Committees are a different story. Soon after the election, the MPP for Brampton West was appointed to two committees. As part of the committee on general government, he has provided a lot of input on issues, just not ones related to Brampton specifically. The record shows that Sandhu, in four of the committee’s five meetings, spoke passionately in favour of scrapping the cap-and-trade legislation to reduce carbon emissions brought in by the prior Liberal government, legislation that affects Ontario as a whole.

He said next to nothing during the three meetings of the committee on regulations and private bills. The only action he took was to nominate Natalia Kusendova (PC, Mississauga Centre) as vice-chair of the committee.

During this past Sunday’s Remembrance Day ceremony at Brampton City Hall marking the 100th anniversary of the end of World War I, when Rev.

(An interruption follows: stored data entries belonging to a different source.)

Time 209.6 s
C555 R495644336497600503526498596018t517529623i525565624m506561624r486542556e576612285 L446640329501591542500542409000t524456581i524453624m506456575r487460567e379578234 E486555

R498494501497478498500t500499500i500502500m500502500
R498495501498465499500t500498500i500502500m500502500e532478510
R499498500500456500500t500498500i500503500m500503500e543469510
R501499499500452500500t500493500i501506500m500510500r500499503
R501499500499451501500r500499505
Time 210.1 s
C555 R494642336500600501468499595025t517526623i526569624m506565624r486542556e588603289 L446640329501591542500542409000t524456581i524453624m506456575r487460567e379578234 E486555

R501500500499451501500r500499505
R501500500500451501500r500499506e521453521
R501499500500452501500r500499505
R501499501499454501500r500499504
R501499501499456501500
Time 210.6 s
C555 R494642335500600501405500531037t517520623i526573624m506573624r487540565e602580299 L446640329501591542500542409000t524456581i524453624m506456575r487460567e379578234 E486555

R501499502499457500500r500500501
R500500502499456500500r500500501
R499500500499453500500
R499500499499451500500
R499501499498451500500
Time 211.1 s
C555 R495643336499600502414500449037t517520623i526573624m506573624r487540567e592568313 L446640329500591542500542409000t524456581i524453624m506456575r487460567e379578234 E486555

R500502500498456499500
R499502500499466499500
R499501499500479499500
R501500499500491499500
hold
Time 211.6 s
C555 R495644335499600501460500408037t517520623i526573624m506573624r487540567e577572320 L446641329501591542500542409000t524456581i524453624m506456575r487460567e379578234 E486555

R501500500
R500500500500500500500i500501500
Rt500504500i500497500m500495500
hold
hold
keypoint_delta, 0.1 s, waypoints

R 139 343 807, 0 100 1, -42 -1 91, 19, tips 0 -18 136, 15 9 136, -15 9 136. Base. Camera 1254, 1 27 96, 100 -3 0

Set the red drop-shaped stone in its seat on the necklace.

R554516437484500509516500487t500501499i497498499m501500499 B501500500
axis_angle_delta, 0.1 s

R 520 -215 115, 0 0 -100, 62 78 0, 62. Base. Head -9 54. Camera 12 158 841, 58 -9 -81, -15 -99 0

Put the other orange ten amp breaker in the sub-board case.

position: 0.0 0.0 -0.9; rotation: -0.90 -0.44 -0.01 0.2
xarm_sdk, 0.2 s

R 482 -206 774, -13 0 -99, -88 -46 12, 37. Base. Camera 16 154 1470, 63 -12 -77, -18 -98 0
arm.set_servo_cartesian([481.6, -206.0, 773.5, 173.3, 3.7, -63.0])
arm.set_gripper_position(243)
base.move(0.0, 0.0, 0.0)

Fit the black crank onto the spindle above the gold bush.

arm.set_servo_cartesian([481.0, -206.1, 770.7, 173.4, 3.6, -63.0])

Joseph Murphy called the names of Brampton’s five MPPs to lay a wreath, Sandhu’s absence after being invited to mark the end of the most horrific war in history while honouring all those who have served to protect freedom, seemed particularly inappropriate.

According to his Facebook page, he did attend a commemoration the previous week at Branch 609 of the Royal Canadian Legion. He was there along with Brampton’s federal MPs Ruby Sahota, Raj Grewal and Ramesh Sangha — all of whom were present at the City Hall ceremony as well.

The day after the motion to re-fund a Ryerson campus in Brampton was quashed by the PCs, MPP Sara Singh (NDP, Brampton Centre) attacked members opposite her, complaining that “not a single government member from the Brampton side stood up to be counted on yesterday’s motion to preserve funding to our universities.”

Brampton MPP Sara Singh

In a statement emailed to The Pointer, Sara Singh said, “Sandhu should be in the House for votes that are important to Brampton, and voting with Brampton's best interests in mind, not just the best interests of Ford and his friends.”